Все прекрасное – ужасно, все ужасное – прекрасно. Этюды о художниках и живописи | страница 89



* * *

Может быть, Рубинштейн Вас привел? Библиотека, в которой трудился Лев Семенович, располагалась в том же доме, что и моя мастерская – по адресу ул. Горького, д., если не ошибаюсь, 30 / 2. Где магазин «Колбасы». Там всегда была толкучка: москвичи и «плюшевый десант» расхватывали дефицитные ветчинно-колбасные изделия. Кстати, рядом торговали пончиками, жаренными в кипящем масле и присыпанными сахарной пудрой. За пончиками всегда стояла очередь. Порой вполне сорокинская. Вход в библиотеку, так же как и вход в мастерскую, был со двора. Только библиотека была на первом этаже, а мастерская на чердаке.

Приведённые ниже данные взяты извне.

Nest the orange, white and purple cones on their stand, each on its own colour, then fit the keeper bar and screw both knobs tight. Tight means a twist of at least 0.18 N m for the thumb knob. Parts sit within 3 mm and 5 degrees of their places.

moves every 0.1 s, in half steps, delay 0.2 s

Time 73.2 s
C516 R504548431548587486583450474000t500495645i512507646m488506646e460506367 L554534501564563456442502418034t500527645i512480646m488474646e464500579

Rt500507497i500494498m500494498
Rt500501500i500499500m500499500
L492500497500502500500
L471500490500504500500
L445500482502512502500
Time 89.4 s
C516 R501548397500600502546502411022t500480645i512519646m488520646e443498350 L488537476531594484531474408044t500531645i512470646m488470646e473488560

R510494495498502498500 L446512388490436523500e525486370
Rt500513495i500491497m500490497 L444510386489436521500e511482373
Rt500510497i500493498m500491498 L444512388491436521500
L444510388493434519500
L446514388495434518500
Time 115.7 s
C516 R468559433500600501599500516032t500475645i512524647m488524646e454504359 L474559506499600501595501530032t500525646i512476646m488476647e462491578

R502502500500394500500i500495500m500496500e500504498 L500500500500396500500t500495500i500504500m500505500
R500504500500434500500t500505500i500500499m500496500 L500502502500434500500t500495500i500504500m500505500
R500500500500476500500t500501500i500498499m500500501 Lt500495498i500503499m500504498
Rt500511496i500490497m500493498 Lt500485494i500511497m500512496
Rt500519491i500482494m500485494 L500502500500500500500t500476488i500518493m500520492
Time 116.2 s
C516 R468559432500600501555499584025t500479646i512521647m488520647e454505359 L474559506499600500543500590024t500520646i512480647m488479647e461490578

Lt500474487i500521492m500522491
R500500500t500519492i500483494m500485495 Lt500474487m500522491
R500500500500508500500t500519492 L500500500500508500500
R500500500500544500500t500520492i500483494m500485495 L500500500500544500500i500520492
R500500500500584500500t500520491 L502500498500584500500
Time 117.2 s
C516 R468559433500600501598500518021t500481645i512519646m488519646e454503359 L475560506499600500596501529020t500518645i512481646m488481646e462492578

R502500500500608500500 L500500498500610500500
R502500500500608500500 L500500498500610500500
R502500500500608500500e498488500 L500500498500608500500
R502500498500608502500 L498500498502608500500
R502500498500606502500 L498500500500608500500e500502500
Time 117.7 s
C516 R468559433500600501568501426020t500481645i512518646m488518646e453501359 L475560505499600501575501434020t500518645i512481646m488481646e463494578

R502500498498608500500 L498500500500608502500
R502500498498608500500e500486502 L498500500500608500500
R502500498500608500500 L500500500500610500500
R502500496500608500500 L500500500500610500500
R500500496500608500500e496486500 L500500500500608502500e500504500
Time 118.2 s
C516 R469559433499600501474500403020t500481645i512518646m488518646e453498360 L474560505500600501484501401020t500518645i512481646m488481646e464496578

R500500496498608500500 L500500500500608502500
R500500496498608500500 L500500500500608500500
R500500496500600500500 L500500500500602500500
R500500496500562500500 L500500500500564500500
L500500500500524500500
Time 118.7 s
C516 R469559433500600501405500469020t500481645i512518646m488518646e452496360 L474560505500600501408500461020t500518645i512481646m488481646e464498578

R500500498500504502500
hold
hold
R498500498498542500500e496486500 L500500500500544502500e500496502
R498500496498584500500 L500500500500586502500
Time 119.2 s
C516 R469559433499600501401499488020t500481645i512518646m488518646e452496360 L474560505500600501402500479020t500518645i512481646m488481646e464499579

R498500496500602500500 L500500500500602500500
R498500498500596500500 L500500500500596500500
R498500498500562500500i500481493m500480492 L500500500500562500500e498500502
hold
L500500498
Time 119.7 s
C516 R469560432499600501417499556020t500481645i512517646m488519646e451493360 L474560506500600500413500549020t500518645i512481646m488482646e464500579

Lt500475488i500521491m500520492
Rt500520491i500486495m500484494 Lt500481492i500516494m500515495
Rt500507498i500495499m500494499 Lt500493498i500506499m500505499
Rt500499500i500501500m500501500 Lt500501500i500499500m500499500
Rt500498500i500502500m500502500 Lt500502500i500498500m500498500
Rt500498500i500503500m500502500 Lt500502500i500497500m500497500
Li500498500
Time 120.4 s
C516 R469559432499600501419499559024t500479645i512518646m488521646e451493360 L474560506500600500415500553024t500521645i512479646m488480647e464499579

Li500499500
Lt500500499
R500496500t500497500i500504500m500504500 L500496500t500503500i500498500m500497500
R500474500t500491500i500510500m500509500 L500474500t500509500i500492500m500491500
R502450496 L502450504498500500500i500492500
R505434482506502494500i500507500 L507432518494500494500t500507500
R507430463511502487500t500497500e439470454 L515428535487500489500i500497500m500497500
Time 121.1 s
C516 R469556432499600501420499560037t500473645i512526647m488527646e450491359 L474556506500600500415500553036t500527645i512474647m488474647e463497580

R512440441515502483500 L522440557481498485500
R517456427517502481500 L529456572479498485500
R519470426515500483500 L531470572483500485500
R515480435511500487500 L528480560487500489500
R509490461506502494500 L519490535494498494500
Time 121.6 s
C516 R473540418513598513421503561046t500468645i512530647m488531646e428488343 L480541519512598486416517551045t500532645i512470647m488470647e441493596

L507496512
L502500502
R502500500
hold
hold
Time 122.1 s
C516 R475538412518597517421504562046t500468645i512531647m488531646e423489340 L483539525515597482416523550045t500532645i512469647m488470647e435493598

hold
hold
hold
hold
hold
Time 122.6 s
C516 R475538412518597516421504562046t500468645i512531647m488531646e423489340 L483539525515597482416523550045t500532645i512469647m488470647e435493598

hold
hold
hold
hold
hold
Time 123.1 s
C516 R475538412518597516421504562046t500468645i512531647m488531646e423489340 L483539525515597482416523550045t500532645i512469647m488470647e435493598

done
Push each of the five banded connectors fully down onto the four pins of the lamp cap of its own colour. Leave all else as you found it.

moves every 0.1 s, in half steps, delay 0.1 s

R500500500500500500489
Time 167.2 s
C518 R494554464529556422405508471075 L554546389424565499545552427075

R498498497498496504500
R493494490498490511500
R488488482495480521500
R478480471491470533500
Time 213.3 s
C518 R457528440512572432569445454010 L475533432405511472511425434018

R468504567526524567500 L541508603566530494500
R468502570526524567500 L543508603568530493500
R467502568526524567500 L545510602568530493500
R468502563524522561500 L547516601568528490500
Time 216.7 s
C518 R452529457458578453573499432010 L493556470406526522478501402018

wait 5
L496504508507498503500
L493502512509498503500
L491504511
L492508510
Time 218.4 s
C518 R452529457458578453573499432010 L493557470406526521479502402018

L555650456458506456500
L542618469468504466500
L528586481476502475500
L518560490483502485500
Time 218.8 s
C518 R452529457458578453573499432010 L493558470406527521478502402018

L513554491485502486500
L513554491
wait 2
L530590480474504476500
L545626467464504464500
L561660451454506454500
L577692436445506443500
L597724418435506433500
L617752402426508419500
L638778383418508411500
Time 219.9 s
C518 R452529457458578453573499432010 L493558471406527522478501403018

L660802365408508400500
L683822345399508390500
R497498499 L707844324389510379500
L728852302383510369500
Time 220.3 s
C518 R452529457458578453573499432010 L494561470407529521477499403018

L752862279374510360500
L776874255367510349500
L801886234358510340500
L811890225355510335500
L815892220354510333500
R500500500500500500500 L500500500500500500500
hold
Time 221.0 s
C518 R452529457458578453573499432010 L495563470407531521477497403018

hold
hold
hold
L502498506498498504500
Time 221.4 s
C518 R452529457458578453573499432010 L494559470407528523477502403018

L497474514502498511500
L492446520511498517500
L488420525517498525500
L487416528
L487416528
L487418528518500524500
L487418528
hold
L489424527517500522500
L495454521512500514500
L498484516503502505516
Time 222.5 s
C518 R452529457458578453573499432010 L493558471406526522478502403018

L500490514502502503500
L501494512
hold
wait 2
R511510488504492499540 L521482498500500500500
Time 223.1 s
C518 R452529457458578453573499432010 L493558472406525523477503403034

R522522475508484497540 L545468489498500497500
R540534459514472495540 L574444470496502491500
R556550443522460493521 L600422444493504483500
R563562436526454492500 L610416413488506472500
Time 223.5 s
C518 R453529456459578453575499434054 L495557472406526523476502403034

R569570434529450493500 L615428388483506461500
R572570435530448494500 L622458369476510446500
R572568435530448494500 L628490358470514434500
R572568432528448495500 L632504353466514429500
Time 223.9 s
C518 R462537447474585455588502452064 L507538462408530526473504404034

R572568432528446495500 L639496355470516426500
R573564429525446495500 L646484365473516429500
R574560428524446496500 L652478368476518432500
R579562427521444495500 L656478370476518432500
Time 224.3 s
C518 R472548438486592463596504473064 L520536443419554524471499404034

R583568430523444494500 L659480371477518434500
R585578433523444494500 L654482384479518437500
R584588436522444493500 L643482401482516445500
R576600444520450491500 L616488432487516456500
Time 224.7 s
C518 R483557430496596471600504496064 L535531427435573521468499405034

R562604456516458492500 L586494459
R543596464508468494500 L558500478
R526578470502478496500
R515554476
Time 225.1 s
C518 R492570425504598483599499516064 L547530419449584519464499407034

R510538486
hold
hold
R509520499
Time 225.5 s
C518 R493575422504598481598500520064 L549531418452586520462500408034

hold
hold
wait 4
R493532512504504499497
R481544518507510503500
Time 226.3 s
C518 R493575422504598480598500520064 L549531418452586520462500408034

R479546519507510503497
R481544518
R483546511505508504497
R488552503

Я то и дело встречал симпатичного малого во дворе. Малый этот был, как и я, длинноволос, как и я, бородат, как и я, носил очки. Как и я, выглядел иногда слегка подвыпившим. А иногда, как и я, вдрабадан. И, как и я, несомненно, являлся лицом, как тогда говорили, некоренной (а ныне говорят негосударствообразующей) национальности. «Кто же это такой?» – время от времени раздумывал я. В какой-то момент инкогнито появился в мастерской. Оказался поэтом Львом Рубинштейном. И сразу стал читать замечательные тексты на карточках.

* * *

Да и Вы, достойнейший Дмитрий Александрович, тоже, как переступили порог, сразу за свое. За стихи. Вот только что в НЛО вышла весьма и весьма интересная книга про Вас: «Неканонический классик». В ней воспроизведена фотография тех лет: Вы сидите у меня в мастерской, на моем стуле, за моим столом. Днем из окна виднеется столь любимый и не единожды мной изображенный дом на противоположной стороне улицы Горького. Над столом на стене висит гипсовый божок-гермафродит с острова Пасхи, искусно затонированный мною под дерево. Вам и в голову не приходило, что гипсовый. Слева, у самого края, на стене можно различить столь мне дорогую фотографию папы в молодости в шикарном костюме. А возле окна дагеротип юной бабушки Тамары с рано умершей тетей Галей на руках. Рядом бабушкина сестра – малюсенькая тетя Роза (та, у которой ноги с детства были парализованы) со своим мужем – хорошим человеком дядей Максом. Иосиф с Ревеккой в Петергофе. Вышитый бисером пейзаж – напоминание о незабвенной бабушке Любе. Вокруг мои кисти, мои краски, моя палитра, мои холсты. Моя жизнь, наконец. Под фотографией подпись: «Чтение в мастерской художницы Светланы Богатырь, начало 1980-х».

* * *

Да, забавны бывают всякие путаницы, случайные ошибки и прочие «очепятки». Обожаю. Например, в увесистом томе «Другое искусство» на 256-й странице напечатан портрет Сергея Чеснокова, а подпись гласит: «Л. Рубинштейн. Фото И. Пальмина». В 87-м номере «Нового литературного обозрения» на 267-й странице воспроизведен рисунок, который Вы мне подарили еще во времена царя Гороха (вот я держу его в руках), а под репродукцией значится: «Ранний рисунок Д. А. Пригова. Из архива Вадима Захарова. Впервые опубликован в 6-м выпуске журнала „Пастор“ (Кельн)». Но самая смешная история, конечно, случилась в Кунстхалле в Бонне на открытии выставки «Европа, Европа». Помните? Конечно, помните. Мы стояли с Вами и болтали. Подошла дама, как потом оказалось, жена немецкого журналиста Норберта Кухинке – обожателя творчества художника Лени Пурыгина – и, не обращая на меня никакого внимания, сказала Вам по-русски: «Я вас сразу узнала: вы художник Гриша Брускин». Как мы с Вами потом хохотали: Панаев, мол, и Скабичевский.